Elle a cependant plusieurs limites. Tout d’abord, nous ne disposons pas du nombre de refus de participation, car les psychiatres l’ayant proposé directement à leur patientèle ne l’avaient pas recueilli, or cette donnée aurait été source d'information sur l'intérêt portée à cette question ou d’éventuelles difficultés à partager leur vécu. Ensuite, deux patients connaissaient l’investigateur principal d’une hospitalisation antérieure et cela a potentiellement pu influencer leurs réponses, même si cela reste limité par le fait qu’il n’avait pas été impliqué dans la mise en place de leur PDS et qu’il n’était plus un acteur de leur prise en charge lors de l’étude. La proportion de patients qui trouvent des avantages au PDS est à interpréter avec prudence, elle peut être biaisée car l’échantillonnage n’était pas aléatoire.
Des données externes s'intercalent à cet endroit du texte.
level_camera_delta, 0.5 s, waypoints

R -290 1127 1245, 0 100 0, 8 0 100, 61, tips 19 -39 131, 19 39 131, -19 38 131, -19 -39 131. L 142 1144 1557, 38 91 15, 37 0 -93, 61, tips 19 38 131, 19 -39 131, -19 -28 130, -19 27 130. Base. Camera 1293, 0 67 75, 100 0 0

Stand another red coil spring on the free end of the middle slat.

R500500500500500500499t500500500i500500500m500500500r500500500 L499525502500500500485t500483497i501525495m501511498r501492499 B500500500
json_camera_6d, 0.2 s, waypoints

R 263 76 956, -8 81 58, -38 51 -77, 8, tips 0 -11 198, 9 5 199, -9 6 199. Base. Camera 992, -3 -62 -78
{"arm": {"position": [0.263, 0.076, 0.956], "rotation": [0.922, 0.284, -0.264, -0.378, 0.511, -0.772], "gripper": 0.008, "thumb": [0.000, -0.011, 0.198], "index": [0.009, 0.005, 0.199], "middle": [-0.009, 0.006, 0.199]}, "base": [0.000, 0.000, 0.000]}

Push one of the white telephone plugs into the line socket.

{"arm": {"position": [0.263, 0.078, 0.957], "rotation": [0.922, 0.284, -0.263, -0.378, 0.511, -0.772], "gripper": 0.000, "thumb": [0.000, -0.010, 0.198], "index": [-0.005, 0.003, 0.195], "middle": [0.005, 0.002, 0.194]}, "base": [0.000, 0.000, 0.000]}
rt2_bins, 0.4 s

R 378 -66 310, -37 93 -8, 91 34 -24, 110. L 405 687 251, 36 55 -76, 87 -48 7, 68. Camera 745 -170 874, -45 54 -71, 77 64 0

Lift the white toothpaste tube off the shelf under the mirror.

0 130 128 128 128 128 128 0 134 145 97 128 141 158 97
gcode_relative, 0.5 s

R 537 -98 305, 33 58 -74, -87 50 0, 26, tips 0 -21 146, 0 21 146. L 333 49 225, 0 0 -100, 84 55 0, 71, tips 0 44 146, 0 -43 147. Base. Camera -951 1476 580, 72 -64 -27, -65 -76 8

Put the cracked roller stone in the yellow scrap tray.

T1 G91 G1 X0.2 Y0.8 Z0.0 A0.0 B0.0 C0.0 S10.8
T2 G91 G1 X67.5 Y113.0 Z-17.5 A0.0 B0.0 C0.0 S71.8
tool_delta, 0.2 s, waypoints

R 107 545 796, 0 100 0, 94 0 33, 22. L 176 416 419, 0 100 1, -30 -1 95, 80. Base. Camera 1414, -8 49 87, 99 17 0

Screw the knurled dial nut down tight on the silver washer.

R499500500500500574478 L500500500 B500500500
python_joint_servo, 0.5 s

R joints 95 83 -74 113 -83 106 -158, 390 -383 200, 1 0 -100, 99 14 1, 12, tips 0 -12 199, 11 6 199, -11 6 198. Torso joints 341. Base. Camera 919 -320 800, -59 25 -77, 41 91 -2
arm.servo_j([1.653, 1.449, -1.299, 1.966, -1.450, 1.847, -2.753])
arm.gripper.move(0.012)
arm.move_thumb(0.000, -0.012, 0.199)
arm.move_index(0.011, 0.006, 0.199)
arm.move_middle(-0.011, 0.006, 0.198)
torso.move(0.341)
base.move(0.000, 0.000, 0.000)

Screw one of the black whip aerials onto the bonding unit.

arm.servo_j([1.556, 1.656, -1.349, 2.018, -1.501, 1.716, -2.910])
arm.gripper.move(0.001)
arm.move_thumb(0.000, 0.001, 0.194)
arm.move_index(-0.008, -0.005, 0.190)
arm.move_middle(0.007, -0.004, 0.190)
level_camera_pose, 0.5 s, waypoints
La validité interne aurait aussi pu être augmentée par une restitution des résultats obtenus auprès des participants. Les entretiens ont été relativement courts et parfois peu contributifs, ce qui peut être expliqué par la présence de pathologies psychiatriques sévères pouvant avoir un impact sur les capacités d’élaboration dans la population étudiée. Il serait judicieux de poursuivre cette étude sur un modèle de théorie ancrée en interrogeant les autres acteurs concernés tels que les familles, les professionnels de santé (infirmiers, médecins) et les travailleurs sociaux qui entourent ces jeunes patients suivis en PDS.
Conclusion
Cette étude qualitative de l’expérience de jeunes patients nous permet de mieux comprendre leur perception et leur vécu des SASC. Elle souligne l’importance de soigner la relation thérapeutique et d’impliquer davantage le patient dans sa prise en charge afin de diminuer le sentiment de coercition. Cela commence par l’apport d’informations plus complètes et adaptées sur le dispositif. Le PDS apparait comme un outil qui doit être temporaire et s’associer à un travail sur l’adhésion aux soins du patient. Il doit permettre un suivi flexible et qui s’adapte aux projets du patient dans une dynamique du rétablissement avec un accompagnement efficient à la réinsertion professionnelle. Afin de compléter cette étude, il serait intéressant de recueillir l’expérience des professionnels impliqués dans le suivi et le rétablissement de ces patients dans le cadre des PDS.